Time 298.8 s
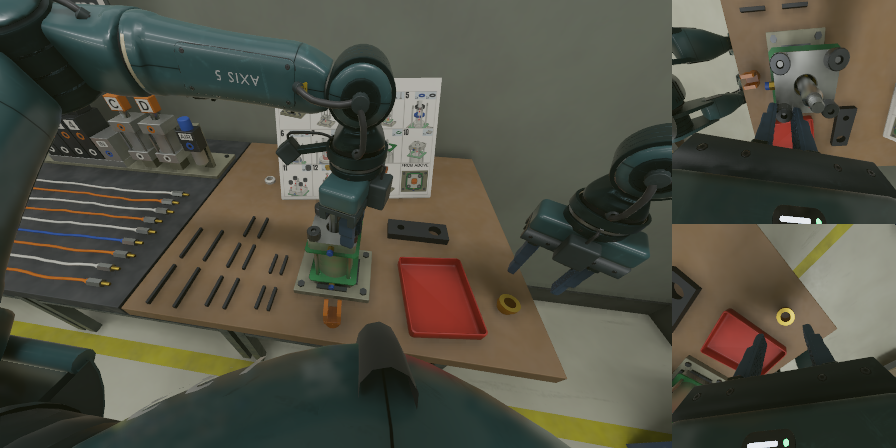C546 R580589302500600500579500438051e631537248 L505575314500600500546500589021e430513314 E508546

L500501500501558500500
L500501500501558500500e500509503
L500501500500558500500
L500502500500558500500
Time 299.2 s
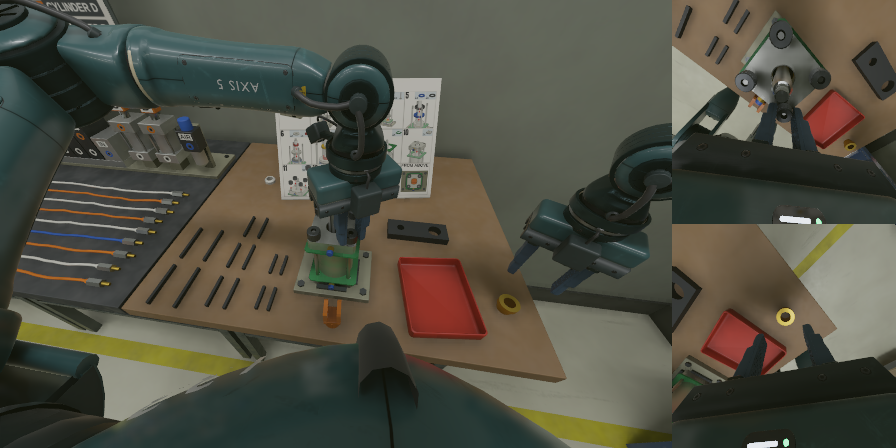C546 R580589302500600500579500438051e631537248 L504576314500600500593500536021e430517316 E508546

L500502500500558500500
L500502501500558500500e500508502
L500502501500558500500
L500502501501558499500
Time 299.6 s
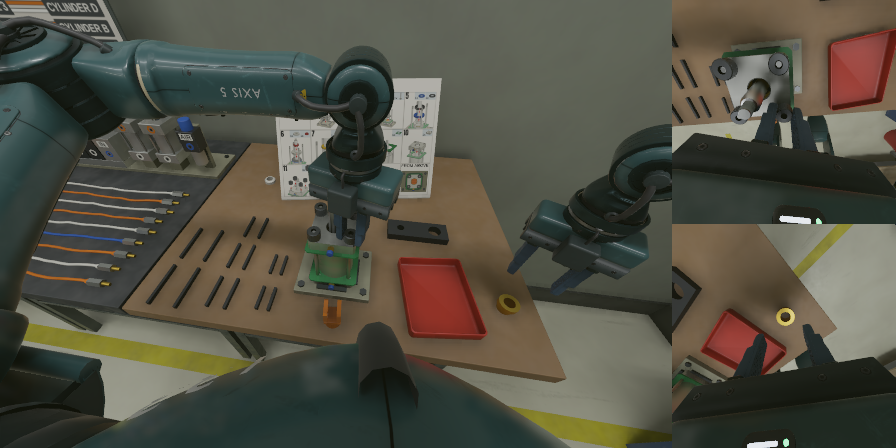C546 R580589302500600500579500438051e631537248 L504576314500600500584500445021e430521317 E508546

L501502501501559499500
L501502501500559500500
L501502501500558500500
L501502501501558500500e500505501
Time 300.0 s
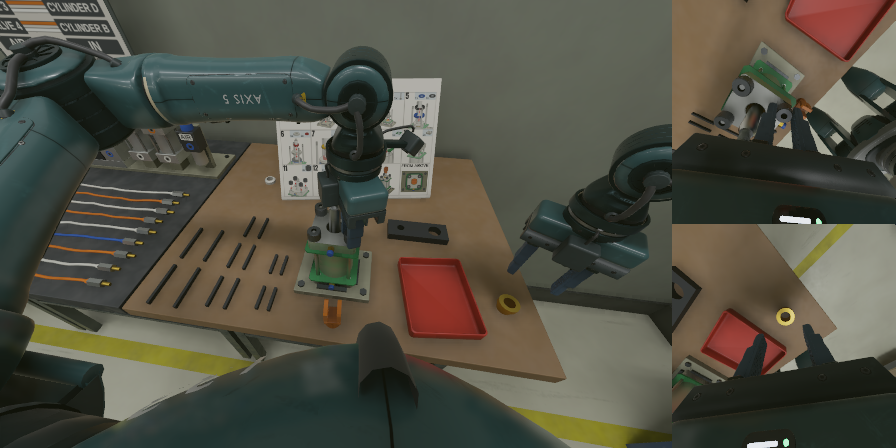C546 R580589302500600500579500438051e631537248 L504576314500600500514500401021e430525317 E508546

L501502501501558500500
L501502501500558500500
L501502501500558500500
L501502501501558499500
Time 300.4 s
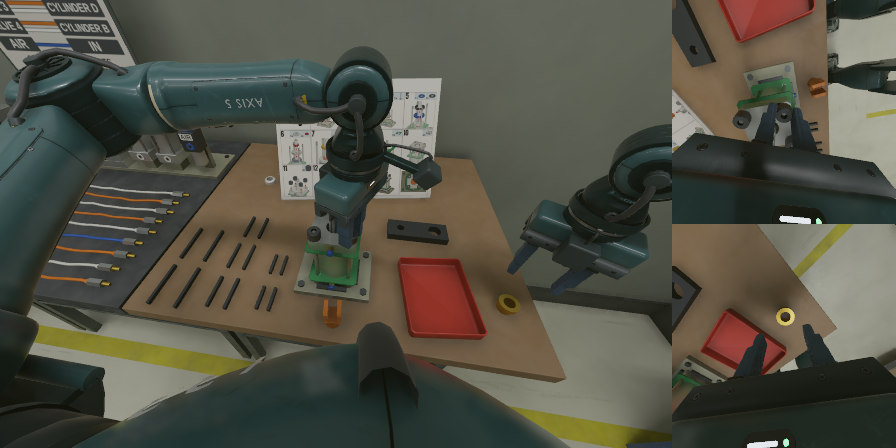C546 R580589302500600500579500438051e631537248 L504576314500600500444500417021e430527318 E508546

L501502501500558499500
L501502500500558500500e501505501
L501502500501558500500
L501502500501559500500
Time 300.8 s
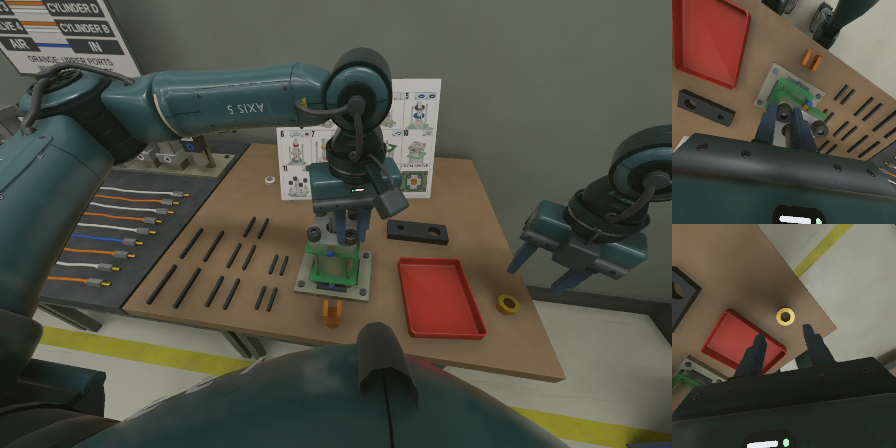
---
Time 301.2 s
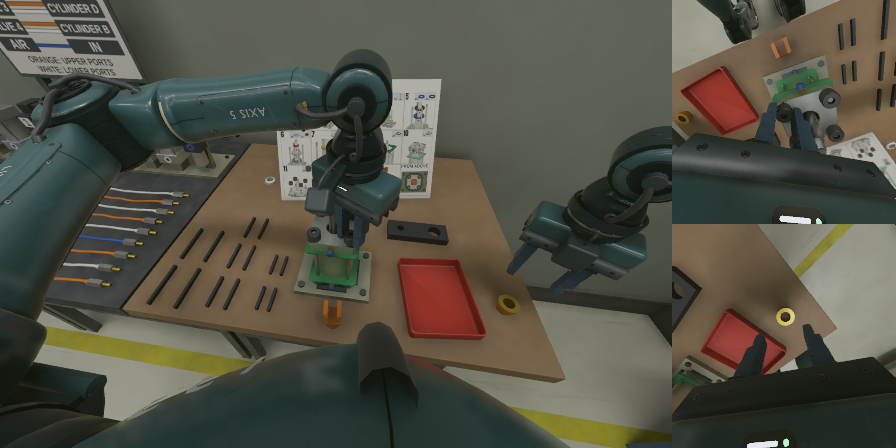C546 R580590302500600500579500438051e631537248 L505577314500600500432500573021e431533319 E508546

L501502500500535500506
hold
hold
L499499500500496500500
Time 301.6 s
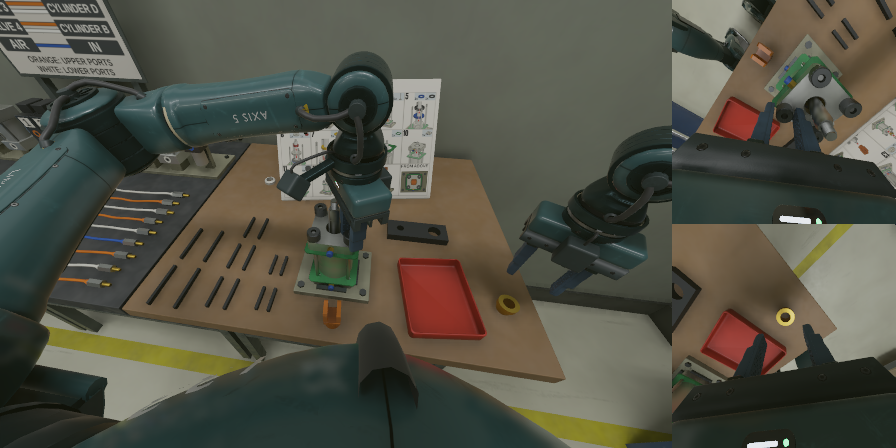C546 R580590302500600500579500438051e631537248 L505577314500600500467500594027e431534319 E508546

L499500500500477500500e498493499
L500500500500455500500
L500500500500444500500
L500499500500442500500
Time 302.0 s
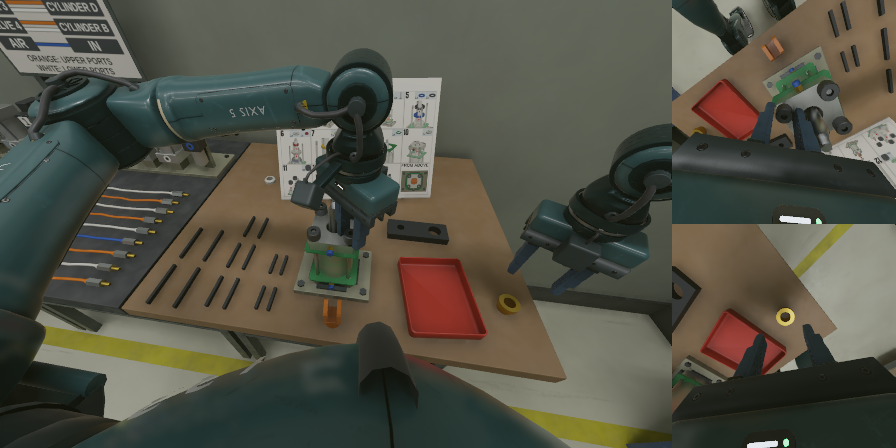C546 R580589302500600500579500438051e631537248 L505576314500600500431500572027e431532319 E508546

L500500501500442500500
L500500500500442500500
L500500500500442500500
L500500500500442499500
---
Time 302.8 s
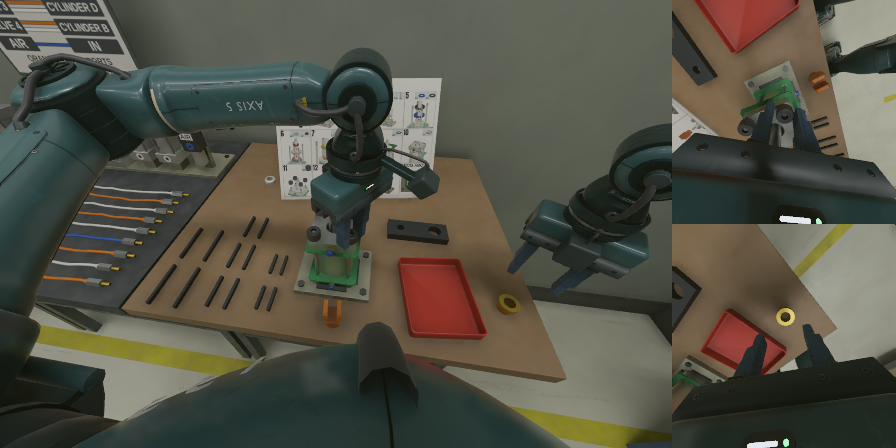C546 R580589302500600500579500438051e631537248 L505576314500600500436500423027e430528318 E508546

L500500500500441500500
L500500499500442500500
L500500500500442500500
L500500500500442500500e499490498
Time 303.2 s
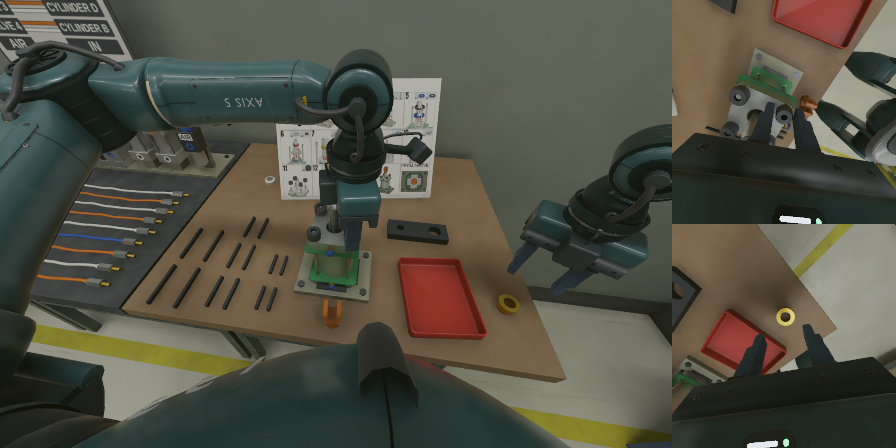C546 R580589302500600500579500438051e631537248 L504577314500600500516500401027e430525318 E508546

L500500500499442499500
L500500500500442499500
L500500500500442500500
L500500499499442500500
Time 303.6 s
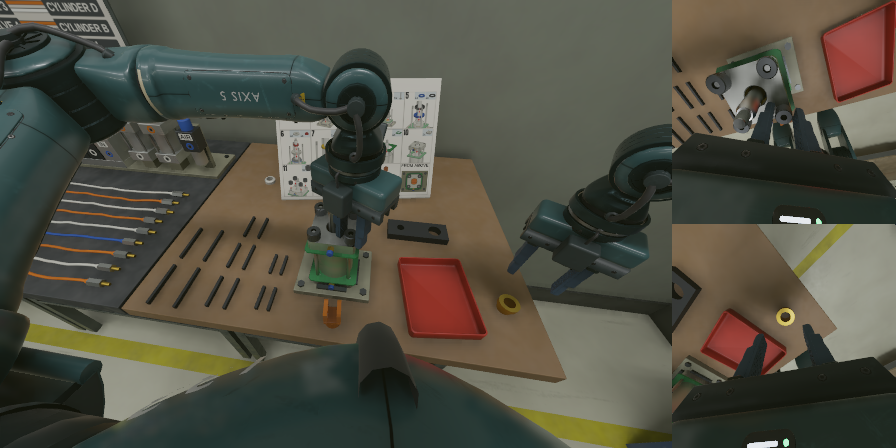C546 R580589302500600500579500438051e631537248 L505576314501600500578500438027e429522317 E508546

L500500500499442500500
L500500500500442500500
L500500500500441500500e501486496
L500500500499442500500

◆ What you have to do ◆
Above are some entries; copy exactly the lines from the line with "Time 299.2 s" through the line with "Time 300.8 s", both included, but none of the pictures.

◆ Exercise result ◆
Time 299.2 s
C546 R580589302500600500579500438051e631537248 L504576314500600500593500536021e430517316 E508546

L500502500500558500500
L500502501500558500500e500508502
L500502501500558500500
L500502501501558499500
Time 299.6 s
C546 R580589302500600500579500438051e631537248 L504576314500600500584500445021e430521317 E508546

L501502501501559499500
L501502501500559500500
L501502501500558500500
L501502501501558500500e500505501
Time 300.0 s
C546 R580589302500600500579500438051e631537248 L504576314500600500514500401021e430525317 E508546

L501502501501558500500
L501502501500558500500
L501502501500558500500
L501502501501558499500
Time 300.4 s
C546 R580589302500600500579500438051e631537248 L504576314500600500444500417021e430527318 E508546

L501502501500558499500
L501502500500558500500e501505501
L501502500501558500500
L501502500501559500500
Time 300.8 s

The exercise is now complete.